Los estudios sugieren que la variedad más pequeña de bacterias temprano en la vida puede conducir a una menor protección contra enfermedades infecciosas y alérgicas, incluso en la edad adulta.

“La microbiota que adquirimos en los primeros años permanece con nosotros por el resto de nuestras vidas. Podemos cambiarlo tomando antibióticos, viajando a diferentes lugares o con comida, pero el marco es el mismo que al principio ”, dice Faria.

Algunas investigaciones realizadas en todo el mundo intentan corregir este desequilibrio.

Uno de los más recientes, publicado a principios de octubre en la revista científica Cell, informa sobre un trasplante de heces de la madre al recién nacido por cesárea. Los bebés recibieron una dosis de 3,5 gramos o 7 gramos de heces de la madre diluidas en un poco de leche materna.

Aproximadamente tres meses después del procedimiento, la microbiota intestinal de los bebés que recibieron el trasplante mostró un desarrollo similar al de los niños nacidos por parto vaginal.

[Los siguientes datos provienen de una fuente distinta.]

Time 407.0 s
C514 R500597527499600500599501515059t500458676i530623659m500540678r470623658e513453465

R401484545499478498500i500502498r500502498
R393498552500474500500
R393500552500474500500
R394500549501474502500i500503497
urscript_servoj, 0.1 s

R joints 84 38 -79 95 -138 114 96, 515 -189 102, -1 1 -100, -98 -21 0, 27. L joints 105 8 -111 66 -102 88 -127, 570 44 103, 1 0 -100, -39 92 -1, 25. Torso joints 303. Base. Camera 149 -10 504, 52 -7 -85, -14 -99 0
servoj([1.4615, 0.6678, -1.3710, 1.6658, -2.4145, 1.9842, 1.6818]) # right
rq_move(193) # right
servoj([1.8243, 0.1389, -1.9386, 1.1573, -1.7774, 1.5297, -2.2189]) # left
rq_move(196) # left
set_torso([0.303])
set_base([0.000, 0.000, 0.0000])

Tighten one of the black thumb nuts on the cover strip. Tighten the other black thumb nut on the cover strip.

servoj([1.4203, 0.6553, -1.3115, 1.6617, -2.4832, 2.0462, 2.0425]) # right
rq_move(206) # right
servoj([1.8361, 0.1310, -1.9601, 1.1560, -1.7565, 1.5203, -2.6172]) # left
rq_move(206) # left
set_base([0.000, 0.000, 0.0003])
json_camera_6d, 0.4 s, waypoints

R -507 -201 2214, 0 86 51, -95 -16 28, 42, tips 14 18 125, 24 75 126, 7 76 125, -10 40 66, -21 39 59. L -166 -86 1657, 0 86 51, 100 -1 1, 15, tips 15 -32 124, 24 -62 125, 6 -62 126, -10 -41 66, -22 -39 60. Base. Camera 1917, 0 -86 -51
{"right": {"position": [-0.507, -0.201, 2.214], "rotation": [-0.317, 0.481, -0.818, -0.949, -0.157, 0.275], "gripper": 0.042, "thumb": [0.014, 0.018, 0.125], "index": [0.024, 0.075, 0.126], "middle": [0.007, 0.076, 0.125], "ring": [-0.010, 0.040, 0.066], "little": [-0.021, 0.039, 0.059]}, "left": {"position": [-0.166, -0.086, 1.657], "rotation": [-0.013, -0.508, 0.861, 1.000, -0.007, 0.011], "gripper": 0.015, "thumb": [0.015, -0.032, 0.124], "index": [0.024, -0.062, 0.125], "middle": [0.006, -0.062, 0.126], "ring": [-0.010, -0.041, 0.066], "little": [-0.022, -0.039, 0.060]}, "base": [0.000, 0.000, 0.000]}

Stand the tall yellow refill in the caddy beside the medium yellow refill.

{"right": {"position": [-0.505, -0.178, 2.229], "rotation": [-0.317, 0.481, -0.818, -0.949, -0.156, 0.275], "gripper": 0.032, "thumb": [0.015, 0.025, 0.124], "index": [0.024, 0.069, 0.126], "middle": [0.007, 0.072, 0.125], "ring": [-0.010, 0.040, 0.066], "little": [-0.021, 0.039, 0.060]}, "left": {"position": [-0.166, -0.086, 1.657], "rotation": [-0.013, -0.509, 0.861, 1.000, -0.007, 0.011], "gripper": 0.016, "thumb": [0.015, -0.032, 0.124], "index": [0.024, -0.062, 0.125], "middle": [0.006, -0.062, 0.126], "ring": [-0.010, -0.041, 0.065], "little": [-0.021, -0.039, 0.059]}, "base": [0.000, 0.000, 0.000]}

El experimento es radical y delicado

Aunque exitoso, el experimento es radical y delicado, según Faria. En el estudio publicado, las heces de las madres se sometieron a una secuencia de pruebas para detectar bacterias que pudieran poner en riesgo a los bebés.

Más de la mitad de las madres reclutadas inicialmente quedaron fuera del experimento después de estas pruebas. Además, el investigador recuerda que se desconocen los impactos a largo plazo.

“La microbiota es casi como un órgano. Tiene un papel biológico muy importante. Estas bacterias ayudan en la digestión, tienen efectos sobre el sistema nervioso y defienden de pequeños invasores, que causan enfermedades ”, dice Leandro Araújo Lobo, profesor del Instituto de Microbiología Paulo de Góes de la Universidad Federal de Río de Janeiro (UFRJ).

Según Faria, de la UFMG, la relación entre el ser humano y su propia microbiota es mutualista: “Les damos el hábitat y los alimentos que hay en nuestro intestino, y durante la digestión degradan algunos componentes, como las fibras, para producir vitaminas. A, K y B ”, dice el científico.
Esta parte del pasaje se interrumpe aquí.